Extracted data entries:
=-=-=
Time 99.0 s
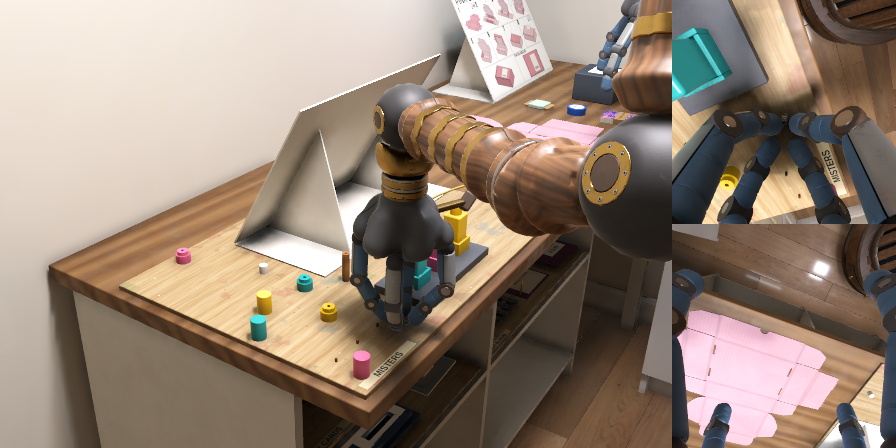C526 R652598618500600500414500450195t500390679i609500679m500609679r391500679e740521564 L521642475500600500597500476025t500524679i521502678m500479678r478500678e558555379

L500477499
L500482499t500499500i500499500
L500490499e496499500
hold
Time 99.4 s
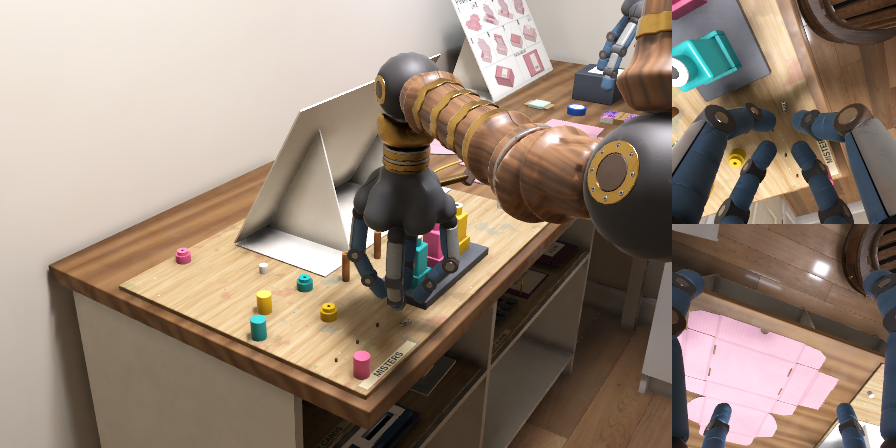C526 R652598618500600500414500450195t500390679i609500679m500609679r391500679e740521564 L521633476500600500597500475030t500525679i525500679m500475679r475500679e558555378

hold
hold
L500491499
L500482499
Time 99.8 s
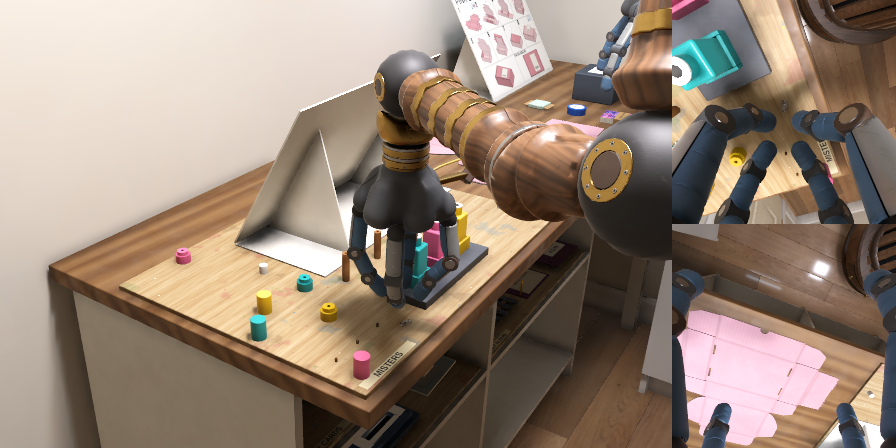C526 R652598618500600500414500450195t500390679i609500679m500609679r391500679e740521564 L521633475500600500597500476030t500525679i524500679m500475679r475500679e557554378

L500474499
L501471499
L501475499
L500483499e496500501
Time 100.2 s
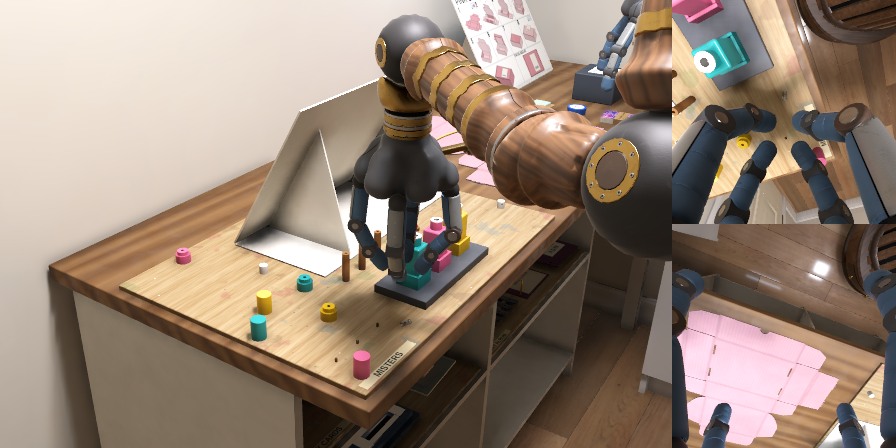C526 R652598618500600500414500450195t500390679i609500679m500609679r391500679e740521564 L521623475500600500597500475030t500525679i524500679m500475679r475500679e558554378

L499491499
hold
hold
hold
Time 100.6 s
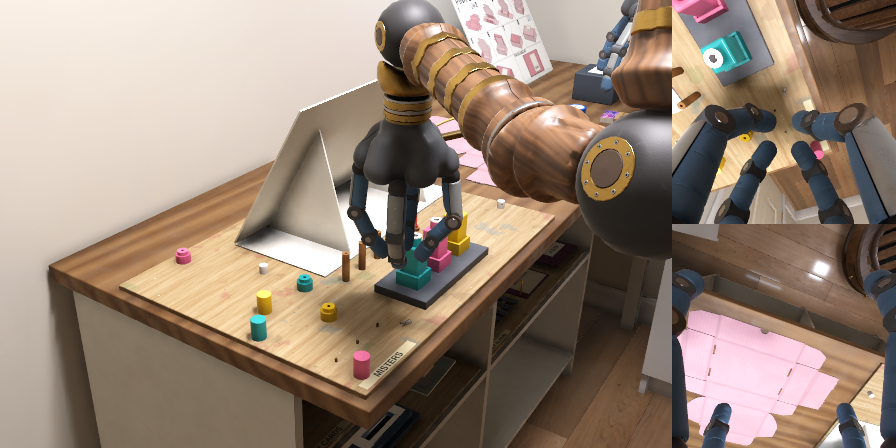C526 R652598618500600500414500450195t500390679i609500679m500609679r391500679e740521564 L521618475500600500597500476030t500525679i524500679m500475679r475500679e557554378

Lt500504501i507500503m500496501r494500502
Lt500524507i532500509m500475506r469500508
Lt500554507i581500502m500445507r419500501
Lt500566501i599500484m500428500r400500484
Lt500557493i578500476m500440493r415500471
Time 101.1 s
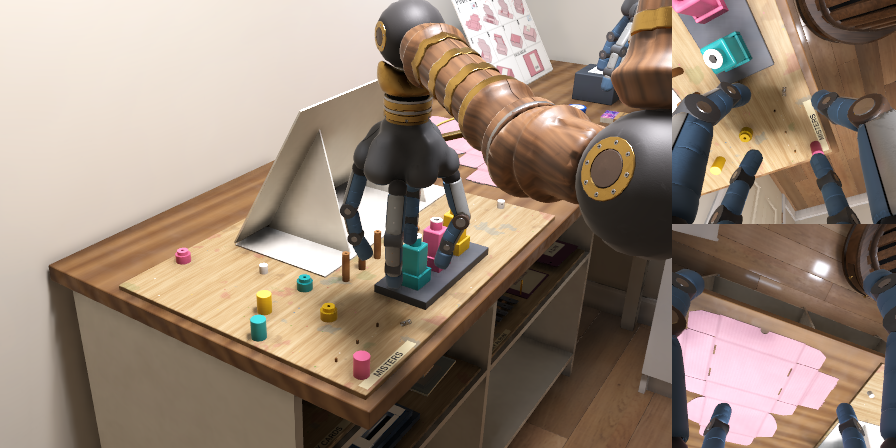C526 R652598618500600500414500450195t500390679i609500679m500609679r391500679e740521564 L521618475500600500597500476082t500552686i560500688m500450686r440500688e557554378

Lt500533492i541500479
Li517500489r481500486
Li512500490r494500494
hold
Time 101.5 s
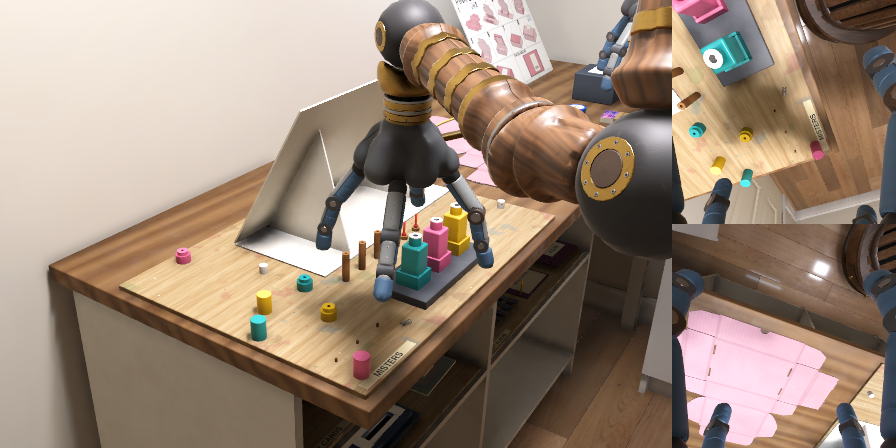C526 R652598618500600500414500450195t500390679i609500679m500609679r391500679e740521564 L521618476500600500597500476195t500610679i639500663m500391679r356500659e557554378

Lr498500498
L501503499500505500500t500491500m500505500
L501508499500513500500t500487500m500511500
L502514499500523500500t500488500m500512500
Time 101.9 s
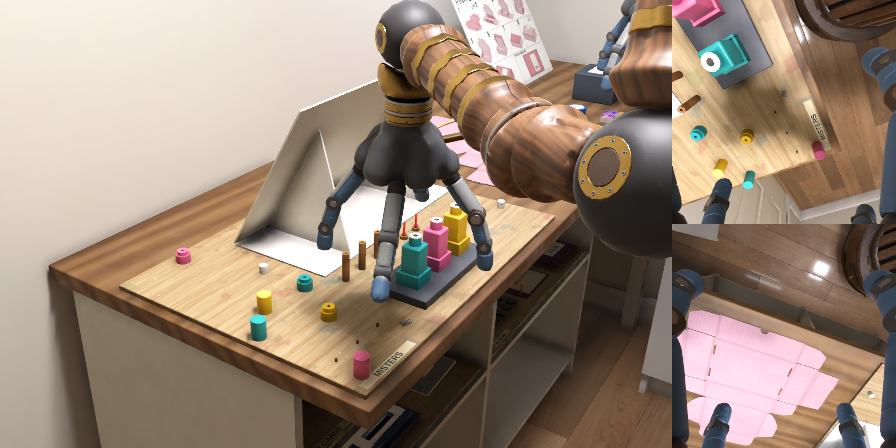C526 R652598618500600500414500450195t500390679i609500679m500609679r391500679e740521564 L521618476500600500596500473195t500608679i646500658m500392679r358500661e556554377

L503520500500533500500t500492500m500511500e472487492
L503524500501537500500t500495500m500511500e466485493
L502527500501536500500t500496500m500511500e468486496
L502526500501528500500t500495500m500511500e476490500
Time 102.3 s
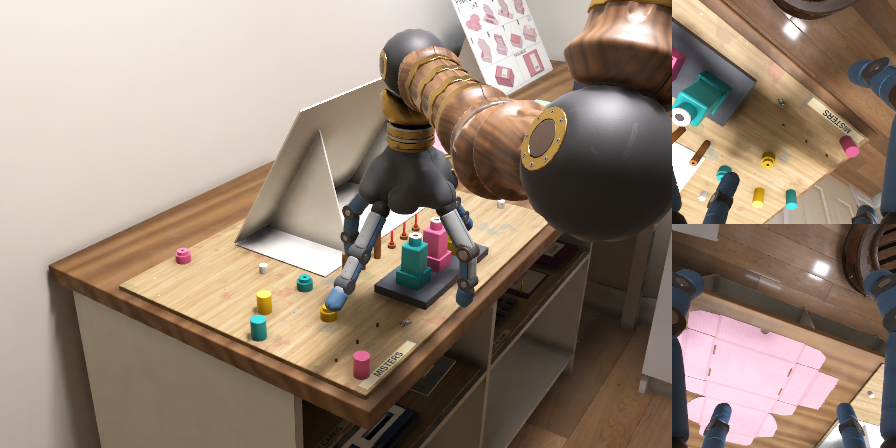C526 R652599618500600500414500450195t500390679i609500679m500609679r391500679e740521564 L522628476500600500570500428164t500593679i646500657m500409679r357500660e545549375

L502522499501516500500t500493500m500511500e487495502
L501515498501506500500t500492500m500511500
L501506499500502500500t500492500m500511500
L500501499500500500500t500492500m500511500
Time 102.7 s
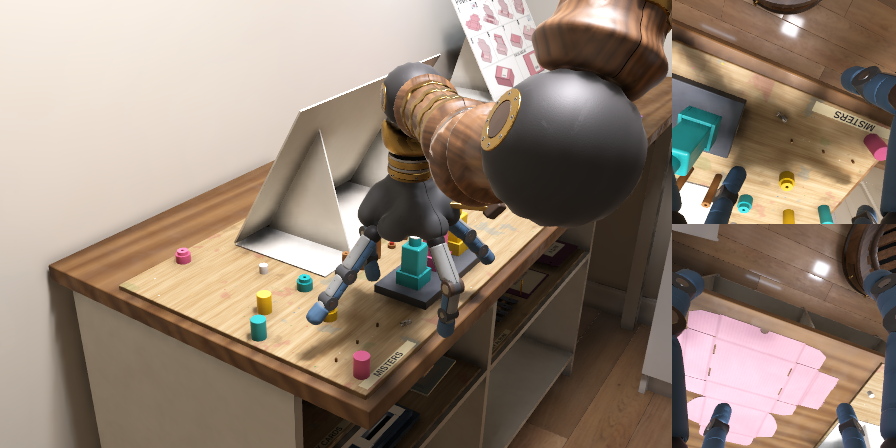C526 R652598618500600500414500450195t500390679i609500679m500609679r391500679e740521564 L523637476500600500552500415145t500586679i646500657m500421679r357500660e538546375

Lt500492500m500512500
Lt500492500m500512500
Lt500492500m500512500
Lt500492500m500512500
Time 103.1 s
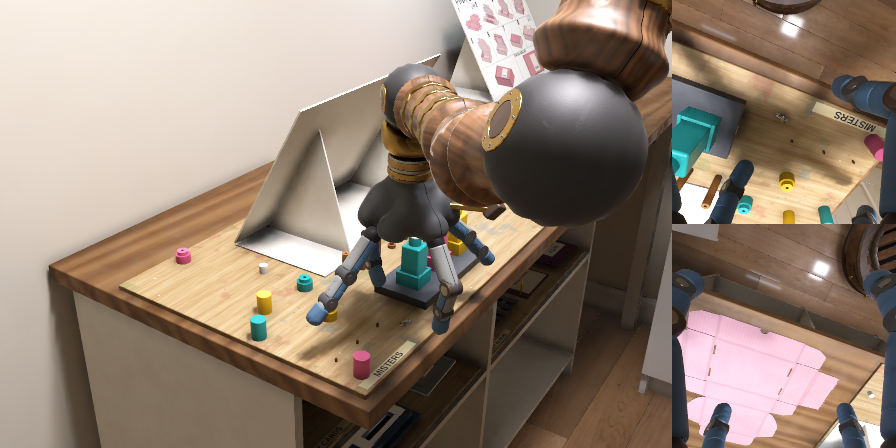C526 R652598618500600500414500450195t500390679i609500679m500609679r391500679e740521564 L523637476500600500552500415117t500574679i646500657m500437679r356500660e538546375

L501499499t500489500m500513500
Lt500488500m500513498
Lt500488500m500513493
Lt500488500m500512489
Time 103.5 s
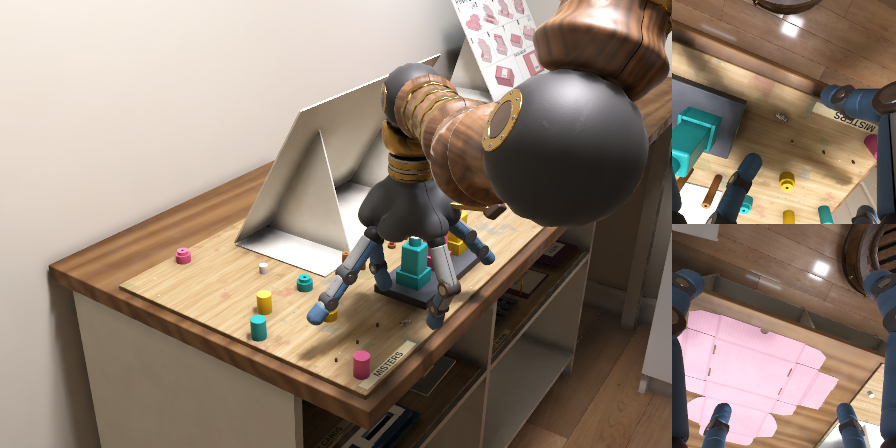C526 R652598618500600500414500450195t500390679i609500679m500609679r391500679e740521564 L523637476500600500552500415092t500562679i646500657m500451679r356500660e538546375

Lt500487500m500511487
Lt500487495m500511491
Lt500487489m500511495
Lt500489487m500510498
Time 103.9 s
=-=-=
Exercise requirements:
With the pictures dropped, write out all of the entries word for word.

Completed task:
Time 99.0 s
C526 R652598618500600500414500450195t500390679i609500679m500609679r391500679e740521564 L521642475500600500597500476025t500524679i521502678m500479678r478500678e558555379

L500477499
L500482499t500499500i500499500
L500490499e496499500
hold
Time 99.4 s
C526 R652598618500600500414500450195t500390679i609500679m500609679r391500679e740521564 L521633476500600500597500475030t500525679i525500679m500475679r475500679e558555378

hold
hold
L500491499
L500482499
Time 99.8 s
C526 R652598618500600500414500450195t500390679i609500679m500609679r391500679e740521564 L521633475500600500597500476030t500525679i524500679m500475679r475500679e557554378

L500474499
L501471499
L501475499
L500483499e496500501
Time 100.2 s
C526 R652598618500600500414500450195t500390679i609500679m500609679r391500679e740521564 L521623475500600500597500475030t500525679i524500679m500475679r475500679e558554378

L499491499
hold
hold
hold
Time 100.6 s
C526 R652598618500600500414500450195t500390679i609500679m500609679r391500679e740521564 L521618475500600500597500476030t500525679i524500679m500475679r475500679e557554378

Lt500504501i507500503m500496501r494500502
Lt500524507i532500509m500475506r469500508
Lt500554507i581500502m500445507r419500501
Lt500566501i599500484m500428500r400500484
Lt500557493i578500476m500440493r415500471
Time 101.1 s
C526 R652598618500600500414500450195t500390679i609500679m500609679r391500679e740521564 L521618475500600500597500476082t500552686i560500688m500450686r440500688e557554378

Lt500533492i541500479
Li517500489r481500486
Li512500490r494500494
hold
Time 101.5 s
C526 R652598618500600500414500450195t500390679i609500679m500609679r391500679e740521564 L521618476500600500597500476195t500610679i639500663m500391679r356500659e557554378

Lr498500498
L501503499500505500500t500491500m500505500
L501508499500513500500t500487500m500511500
L502514499500523500500t500488500m500512500
Time 101.9 s
C526 R652598618500600500414500450195t500390679i609500679m500609679r391500679e740521564 L521618476500600500596500473195t500608679i646500658m500392679r358500661e556554377

L503520500500533500500t500492500m500511500e472487492
L503524500501537500500t500495500m500511500e466485493
L502527500501536500500t500496500m500511500e468486496
L502526500501528500500t500495500m500511500e476490500
Time 102.3 s
C526 R652599618500600500414500450195t500390679i609500679m500609679r391500679e740521564 L522628476500600500570500428164t500593679i646500657m500409679r357500660e545549375

L502522499501516500500t500493500m500511500e487495502
L501515498501506500500t500492500m500511500
L501506499500502500500t500492500m500511500
L500501499500500500500t500492500m500511500
Time 102.7 s
C526 R652598618500600500414500450195t500390679i609500679m500609679r391500679e740521564 L523637476500600500552500415145t500586679i646500657m500421679r357500660e538546375

Lt500492500m500512500
Lt500492500m500512500
Lt500492500m500512500
Lt500492500m500512500
Time 103.1 s
C526 R652598618500600500414500450195t500390679i609500679m500609679r391500679e740521564 L523637476500600500552500415117t500574679i646500657m500437679r356500660e538546375

L501499499t500489500m500513500
Lt500488500m500513498
Lt500488500m500513493
Lt500488500m500512489
Time 103.5 s
C526 R652598618500600500414500450195t500390679i609500679m500609679r391500679e740521564 L523637476500600500552500415092t500562679i646500657m500451679r356500660e538546375

Lt500487500m500511487
Lt500487495m500511491
Lt500487489m500511495
Lt500489487m500510498
Time 103.9 s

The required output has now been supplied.